One obvious choice is to use the Bash shell for the overall logic and the fundamental set of commands —
and so on —
for the functional components.
If you exclusively use Windows, then the PowerShell command-line interface would be the analogy.
If you're going to be a database administrator, then you'd better know SQL.
In a following article I explain how the command-line interface or the "shell" is so powerful, and how it's actually an interactive programming environment.
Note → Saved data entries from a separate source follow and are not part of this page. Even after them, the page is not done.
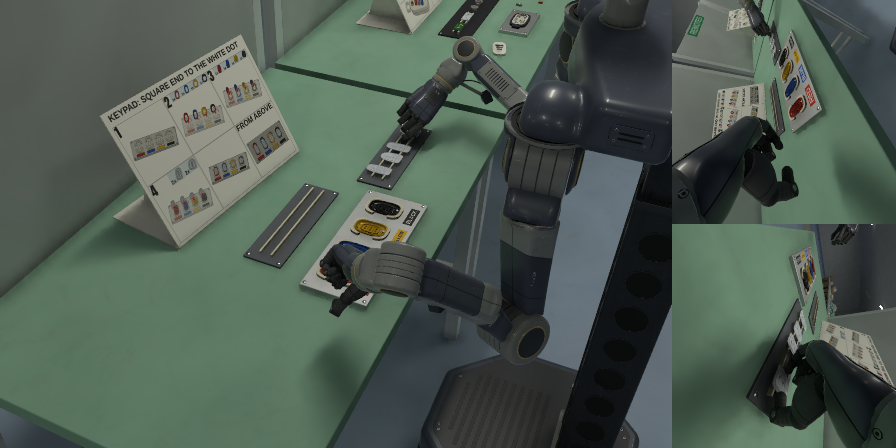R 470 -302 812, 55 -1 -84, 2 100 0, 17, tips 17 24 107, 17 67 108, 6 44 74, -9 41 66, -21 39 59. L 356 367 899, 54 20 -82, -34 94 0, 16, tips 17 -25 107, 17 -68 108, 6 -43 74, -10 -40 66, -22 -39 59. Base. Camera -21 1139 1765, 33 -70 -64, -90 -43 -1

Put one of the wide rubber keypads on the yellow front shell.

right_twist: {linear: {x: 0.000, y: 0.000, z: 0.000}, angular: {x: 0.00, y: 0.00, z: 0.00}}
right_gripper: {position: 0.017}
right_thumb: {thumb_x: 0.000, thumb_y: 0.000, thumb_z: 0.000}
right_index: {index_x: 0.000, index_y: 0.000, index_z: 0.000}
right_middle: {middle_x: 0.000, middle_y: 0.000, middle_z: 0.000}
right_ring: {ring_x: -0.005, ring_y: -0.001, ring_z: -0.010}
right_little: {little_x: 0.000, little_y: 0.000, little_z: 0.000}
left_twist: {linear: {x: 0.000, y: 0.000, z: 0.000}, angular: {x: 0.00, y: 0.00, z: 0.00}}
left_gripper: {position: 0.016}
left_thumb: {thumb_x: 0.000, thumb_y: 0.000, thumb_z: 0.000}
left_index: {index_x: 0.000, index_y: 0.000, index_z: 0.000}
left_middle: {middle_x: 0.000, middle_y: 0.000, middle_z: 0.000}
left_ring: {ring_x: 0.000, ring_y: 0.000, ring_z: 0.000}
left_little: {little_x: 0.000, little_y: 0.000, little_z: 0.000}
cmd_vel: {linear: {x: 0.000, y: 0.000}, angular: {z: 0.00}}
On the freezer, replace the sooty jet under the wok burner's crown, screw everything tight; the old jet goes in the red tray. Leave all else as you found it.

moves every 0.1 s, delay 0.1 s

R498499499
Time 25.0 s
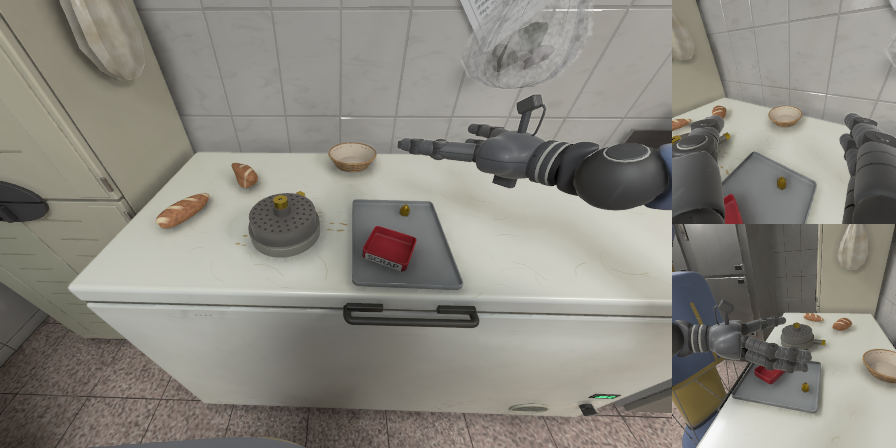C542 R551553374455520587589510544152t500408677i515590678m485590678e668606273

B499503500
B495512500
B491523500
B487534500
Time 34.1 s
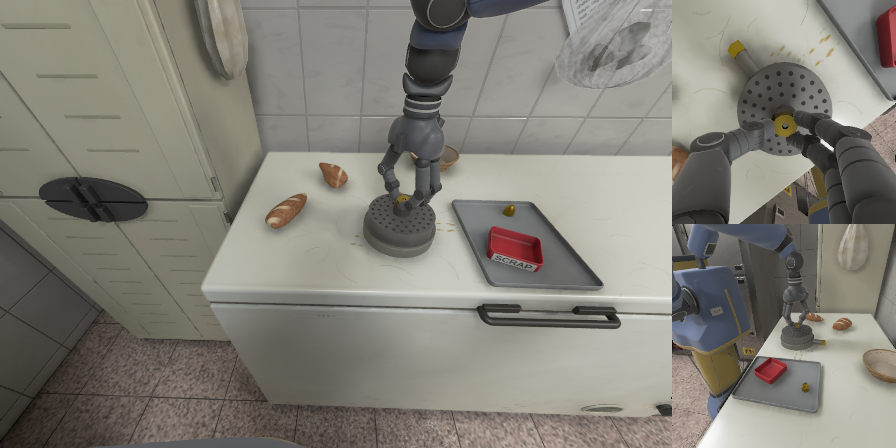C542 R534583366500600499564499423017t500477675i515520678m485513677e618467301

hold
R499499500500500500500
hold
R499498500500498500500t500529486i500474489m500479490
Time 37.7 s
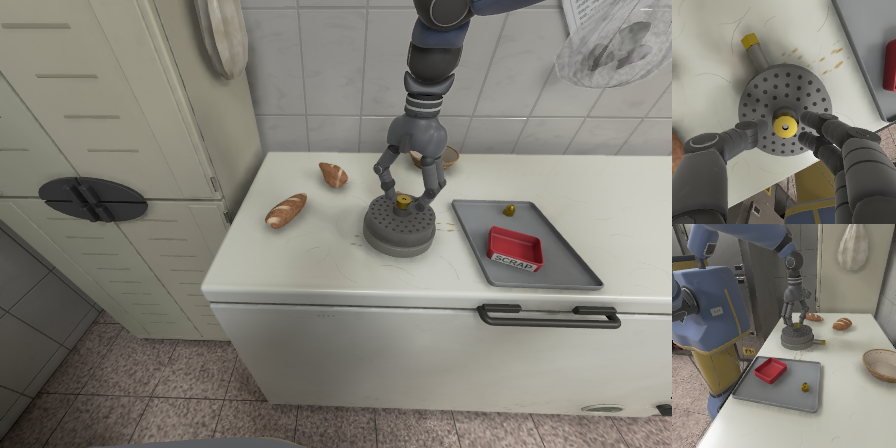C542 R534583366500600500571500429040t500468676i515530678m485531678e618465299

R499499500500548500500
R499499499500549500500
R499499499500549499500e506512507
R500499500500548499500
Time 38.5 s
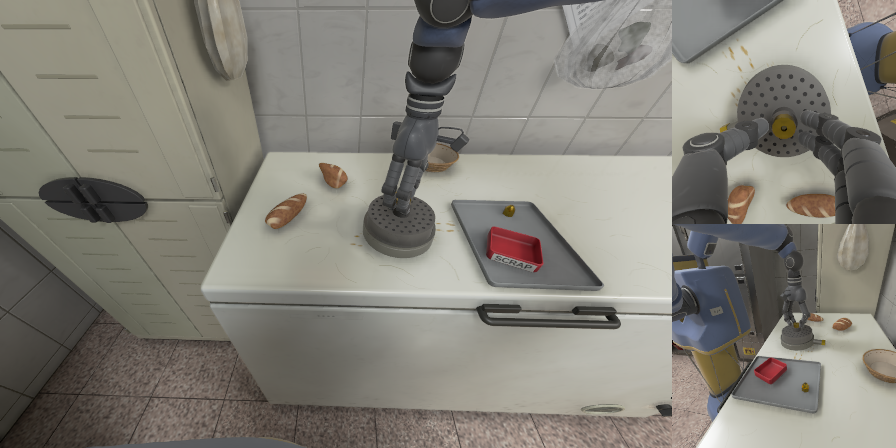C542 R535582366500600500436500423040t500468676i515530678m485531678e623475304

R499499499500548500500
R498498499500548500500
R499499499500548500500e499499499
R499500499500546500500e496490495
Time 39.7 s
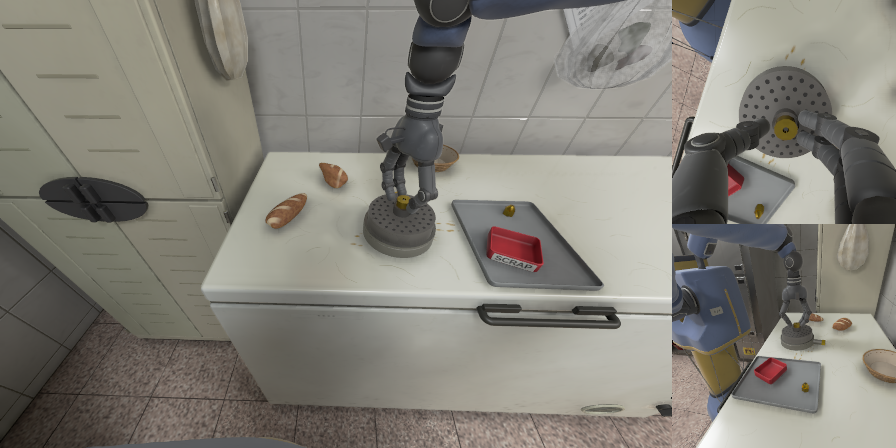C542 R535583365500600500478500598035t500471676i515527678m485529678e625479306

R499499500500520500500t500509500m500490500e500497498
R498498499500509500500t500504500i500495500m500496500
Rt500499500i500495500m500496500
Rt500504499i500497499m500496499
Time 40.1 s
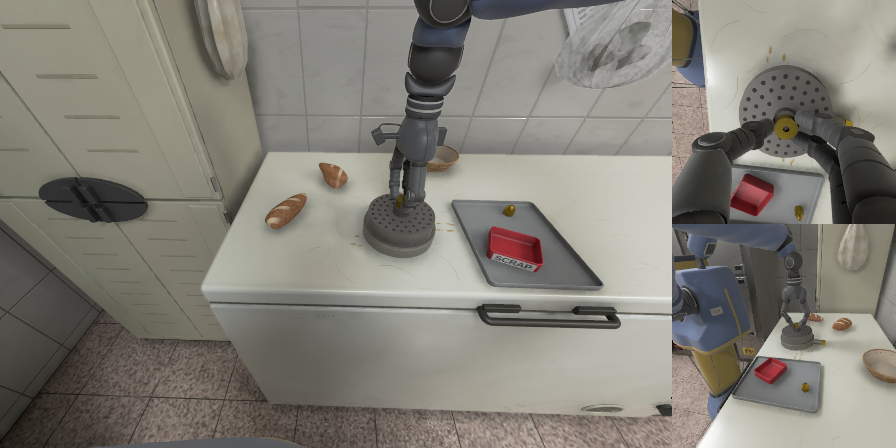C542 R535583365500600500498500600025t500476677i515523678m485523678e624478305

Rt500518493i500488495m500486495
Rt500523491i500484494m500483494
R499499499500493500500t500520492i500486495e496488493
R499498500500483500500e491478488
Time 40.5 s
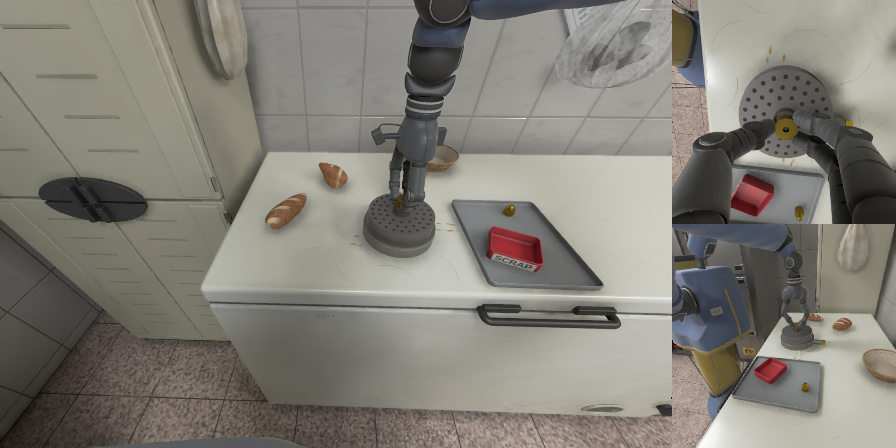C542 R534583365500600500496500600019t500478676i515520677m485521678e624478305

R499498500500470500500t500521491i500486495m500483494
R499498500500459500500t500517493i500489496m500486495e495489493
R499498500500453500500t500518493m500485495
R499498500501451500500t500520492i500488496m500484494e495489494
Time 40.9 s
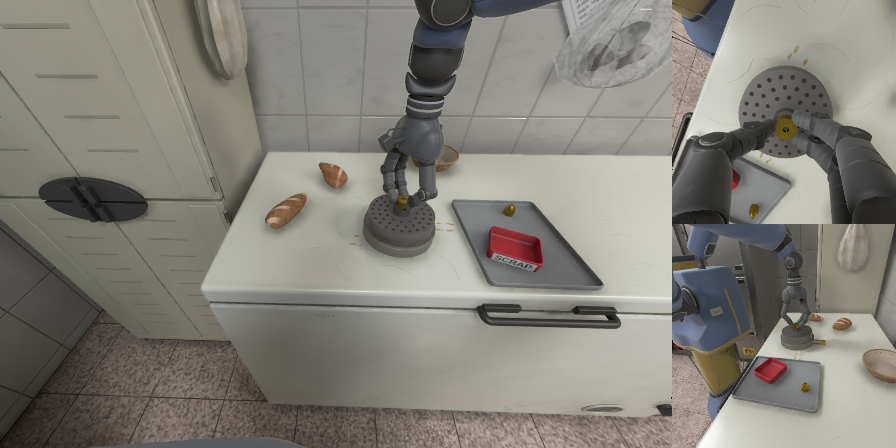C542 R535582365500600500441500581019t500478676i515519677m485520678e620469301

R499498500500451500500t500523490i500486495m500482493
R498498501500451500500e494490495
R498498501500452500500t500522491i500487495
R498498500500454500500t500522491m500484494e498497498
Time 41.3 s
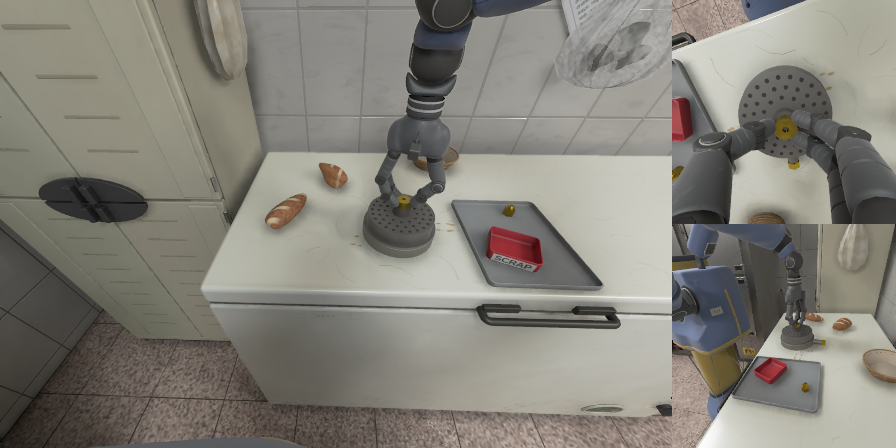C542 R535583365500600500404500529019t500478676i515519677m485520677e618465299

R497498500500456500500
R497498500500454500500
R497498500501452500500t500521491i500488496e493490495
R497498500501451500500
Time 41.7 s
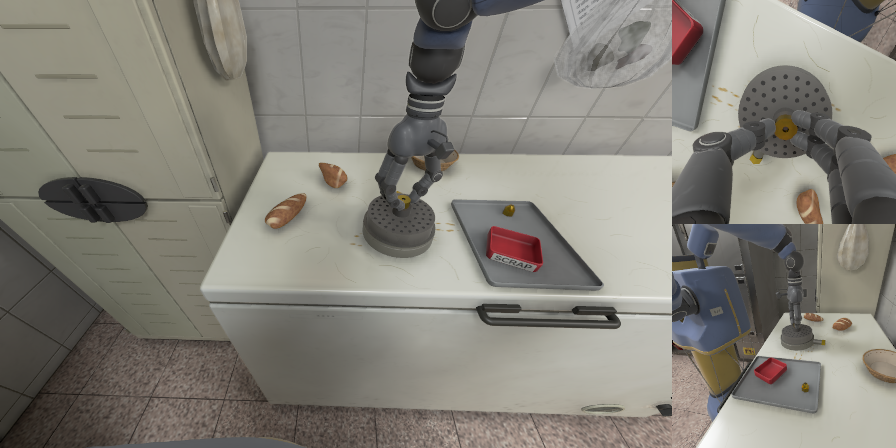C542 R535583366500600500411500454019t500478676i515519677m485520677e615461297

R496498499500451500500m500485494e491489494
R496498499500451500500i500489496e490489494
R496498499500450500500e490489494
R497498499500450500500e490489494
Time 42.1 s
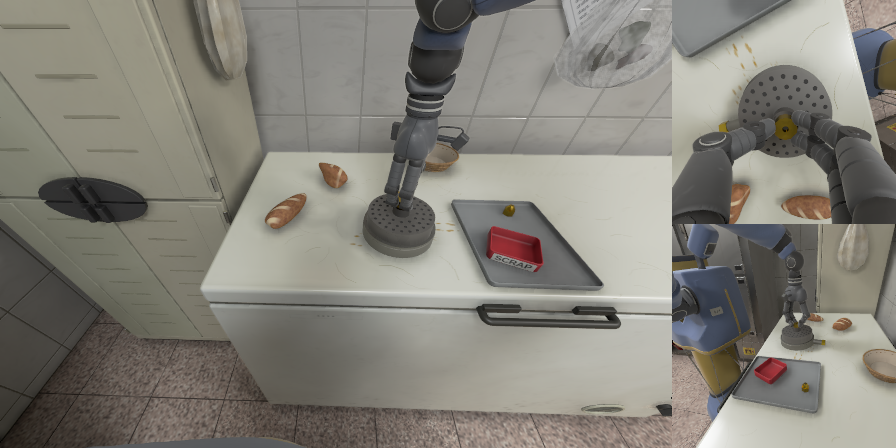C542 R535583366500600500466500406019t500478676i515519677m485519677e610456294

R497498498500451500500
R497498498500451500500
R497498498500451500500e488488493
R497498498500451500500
Then in the second and third articles in that sequence, I first show you how to write and customize your first shell script, and then how to create a "real world" useful script to analyze web server logs.
A powerful alternative is Python, which you could use anywhere.
Or, if you have specific and narrow plans, you may find that it makes the most sense to start somewhere else.
I Said That Your Choice Doesn't Matter, But...
If you can solve a problem with one programming language, then you can solve it with any programming language, or at least any of the languages I would expect you to be considering. Here's why.
The German mathematician David Hilbert was enormously influential, presenting a collection of 23 problems that set up much of 20th century mathematical research. But then he tried to organize all of mathematics into a complete and consistent set of axioms. The Austro-Hungarian logician Kurt Gödel proved that Hilbert's goal was logically impossible. It has to be the case that you can use mathematics to pose problems that can't be answered by mathematics.
American logician and mathematician Alonzo Church asked, "Well, what about formal logic?" He proved that a challenge posed by Hilbert, to apply logic to answer questions about mathematics, was also similarly limited.
English mathematician Alan Turing extended that into the Church–Turing thesis, developing the abstraction that's now called the Turing machine and proving that claim that if a problem can be solved, it could be solved with any general-purpose computer hardware or language.
That was a lot of logic over the period roughly 1900 to 1939. We now had formal proofs that:
- Mathematics is "incomplete", meaning that you can pose unsolveable mathematics problems.
- Formal logic is similarly incomplete, you can define a formal logic problem that you cannot solve with formal logic.
- If a formal logic problem can be solved, then it could be solved with the simplest imaginable abstraction of a logical processor and associated processing rules, what Alan Turing described and what we now call a Turing machine.
There wasn't a field called computer science back then, because there weren't computers. All this was in the field of Formal Logic, which had always been part of Philosophy but was then blending into Mathematics.
If a computing system can simulate any Turing machine, then it can solve any problem that can be solved. Today we say that such a system is Turing-complete. We could say this about a processor's instruction set, or about a programming language. Most programming languages, and all of the ones you should be considering, are Turing-complete. (Along with many you should stay very far away from, such as APL, the weirdest language I ever took a class about)
Ahah! All that early 20th century logic proves that it doesn't matter which language we use! Well, not exactly.
Computability means being able to solve the logical problem with unlimited memory and patience. However, just because you can use a particular language to solve a particular problem doesn't mean that you should.
How much time and memory will the program require?
How long will it take you to create the working program?
Think about someone, possibly you, looking at your program a few months from now. Will they be able to easily understand how it works?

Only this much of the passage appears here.